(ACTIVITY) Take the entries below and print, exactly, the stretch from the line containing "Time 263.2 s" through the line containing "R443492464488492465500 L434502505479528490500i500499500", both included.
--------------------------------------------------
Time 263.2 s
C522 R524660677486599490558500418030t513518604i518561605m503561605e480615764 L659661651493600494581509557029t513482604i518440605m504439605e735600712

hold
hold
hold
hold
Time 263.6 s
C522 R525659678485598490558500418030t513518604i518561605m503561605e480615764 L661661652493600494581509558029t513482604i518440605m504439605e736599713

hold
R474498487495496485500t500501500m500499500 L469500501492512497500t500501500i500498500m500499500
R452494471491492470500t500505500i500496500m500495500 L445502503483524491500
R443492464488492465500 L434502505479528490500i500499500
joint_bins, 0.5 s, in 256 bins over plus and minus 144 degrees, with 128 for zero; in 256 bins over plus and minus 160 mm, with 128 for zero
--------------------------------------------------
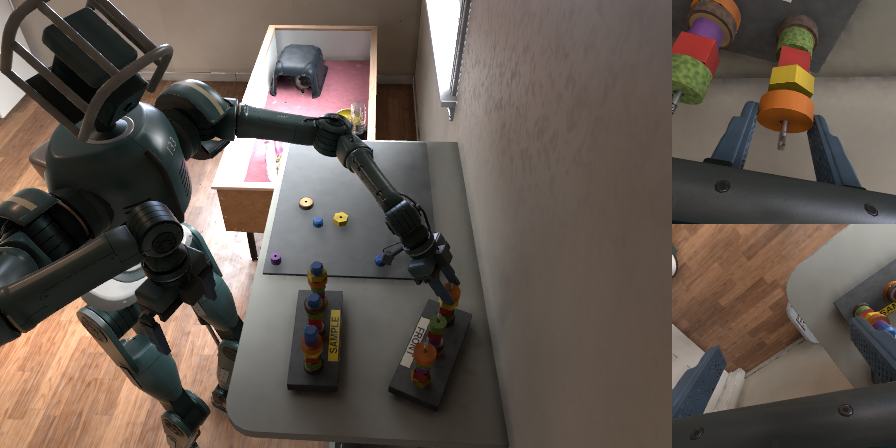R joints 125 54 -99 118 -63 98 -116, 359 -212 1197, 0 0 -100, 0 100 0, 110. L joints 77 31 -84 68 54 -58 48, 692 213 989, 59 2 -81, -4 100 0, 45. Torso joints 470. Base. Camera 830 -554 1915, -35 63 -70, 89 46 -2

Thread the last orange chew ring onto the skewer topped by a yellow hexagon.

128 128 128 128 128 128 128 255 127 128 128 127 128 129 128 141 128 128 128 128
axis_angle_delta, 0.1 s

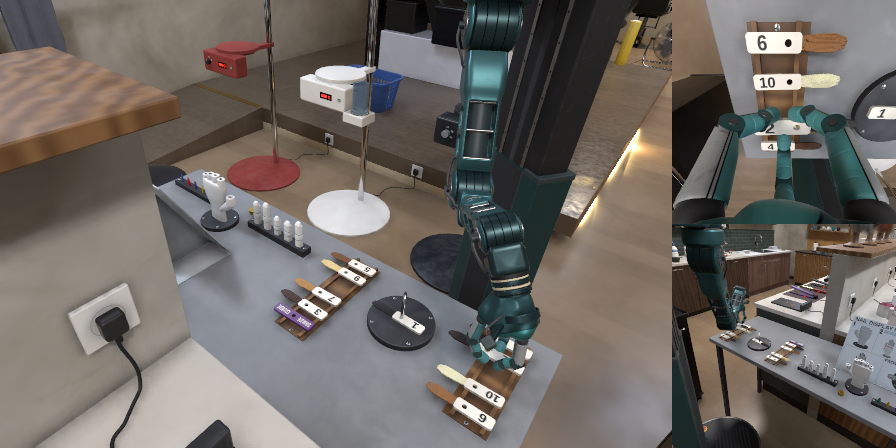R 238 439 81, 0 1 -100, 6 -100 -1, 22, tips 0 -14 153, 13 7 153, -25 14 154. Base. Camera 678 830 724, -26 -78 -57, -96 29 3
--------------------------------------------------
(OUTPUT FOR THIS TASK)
Time 263.2 s
C522 R524660677486599490558500418030t513518604i518561605m503561605e480615764 L659661651493600494581509557029t513482604i518440605m504439605e735600712

hold
hold
hold
hold
Time 263.6 s
C522 R525659678485598490558500418030t513518604i518561605m503561605e480615764 L661661652493600494581509558029t513482604i518440605m504439605e736599713

hold
R474498487495496485500t500501500m500499500 L469500501492512497500t500501500i500498500m500499500
R452494471491492470500t500505500i500496500m500495500 L445502503483524491500
R443492464488492465500 L434502505479528490500i500499500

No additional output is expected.